Attorney for Sexual Harassment Accuser Asks Senate to Preserve Records for Possible Lawsuit

by | Dec 11, 2017

The attorney representing the legislative aide who has accused Sen. Jack Latvala, R-Clearwater, of sexual harassment is asking the Senate to retain nearly eight years of records. Tiffany Cruz, who is representing Rachel Perrin Rogers, made the request last week saying she wanted to preserve the records in the event her client pursues a lawsuit regarding the sexual harassment claims.

“This letter is being sent in anticipation of litigation under related to violations of Title VII of the Civil Rights Act of 1964, Chapter 760, Florida Statutes, and other statutes related to such violations and the concomitant conduct which my firm has been retained to investigate,” Cruz wrote in a letter to Senate President Joe Negron, R-Stuart, last Wednesday.

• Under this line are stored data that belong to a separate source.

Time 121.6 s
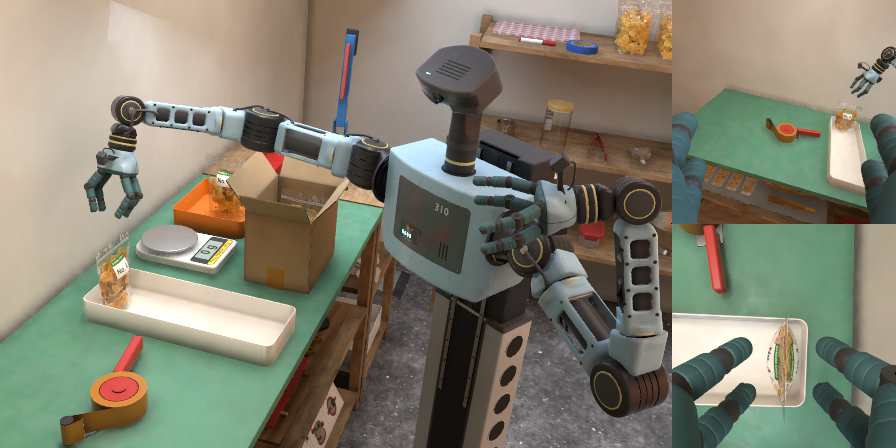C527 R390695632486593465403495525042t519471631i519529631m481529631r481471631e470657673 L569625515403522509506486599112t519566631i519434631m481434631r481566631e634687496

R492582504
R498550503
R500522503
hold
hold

The federal Civil Rights Act provides protections to employees who may be a victim of employment discrimination based on sex, race, color, religion and national origin.

“Please regard this letter as my request that you preserve documents, tangible things, and electronically stored information (ESI) potentially relevant to the issues relating to claims which may be brought against the Florida Senate and Senator Jack Latvala,” Cruz wrote.

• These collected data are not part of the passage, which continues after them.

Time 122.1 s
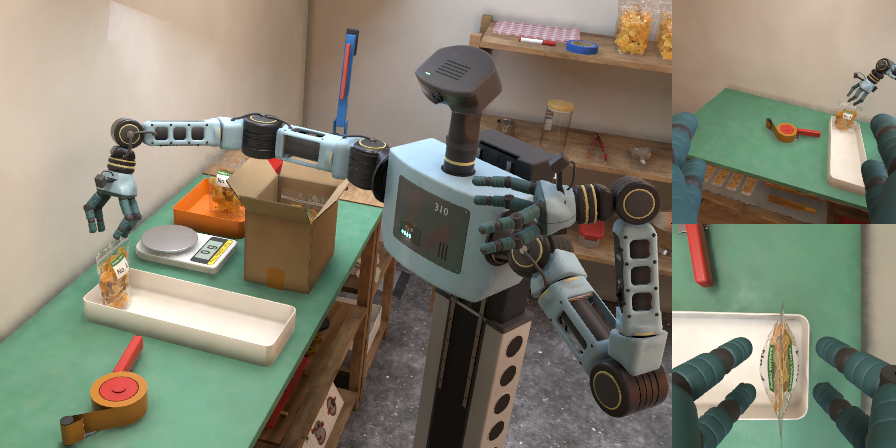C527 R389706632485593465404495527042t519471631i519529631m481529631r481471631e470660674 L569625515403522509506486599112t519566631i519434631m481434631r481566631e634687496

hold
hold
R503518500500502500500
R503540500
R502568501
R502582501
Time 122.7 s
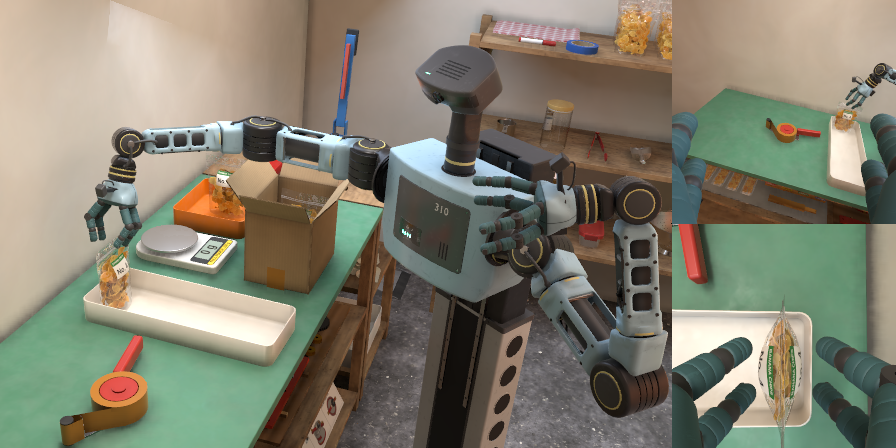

“You should anticipate that your officers, employees, or others may seek to hide, destroy or alter ESI. Especially where state computers were used for Internet access or personal communications,” Cruz added.

Perrin Rogers is one of six women who made anonymous claims to Politico in early November asserting that Latvala has made lewd comments to them and/or touched them inappropriately. She was the only one of the six to file a formal complaint with the Senate Rules Committee against Latvala.

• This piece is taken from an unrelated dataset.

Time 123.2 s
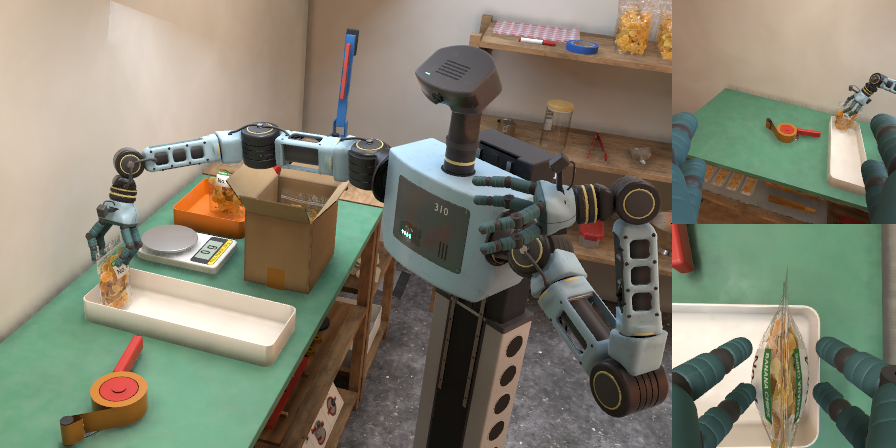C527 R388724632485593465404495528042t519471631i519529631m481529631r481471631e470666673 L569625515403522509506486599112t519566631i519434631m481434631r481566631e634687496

Latvala has said while he may have made inappropriate comments, he insists he never touched anyone inappropriately.

The specific statute that Cruz refers to in her letter to Negron deals with the Florida Commission on Human Relations and the federal Equal Employment Opportunity Commission. A sexual harassment victim would first file a complaint with either commission before moving forward with a civil suit.

There are currently two investigations being conducted in the Senate regarding the sexual harassment claims against Latvala. One of those is being conducted by a special master.  Senate President-Designate Bill Galvano, R-Bradenton, and Sen. Rob Bradley, R-Fleming Island, who serves on the Rules Committee, have said the special master’s report could be ready as early this week.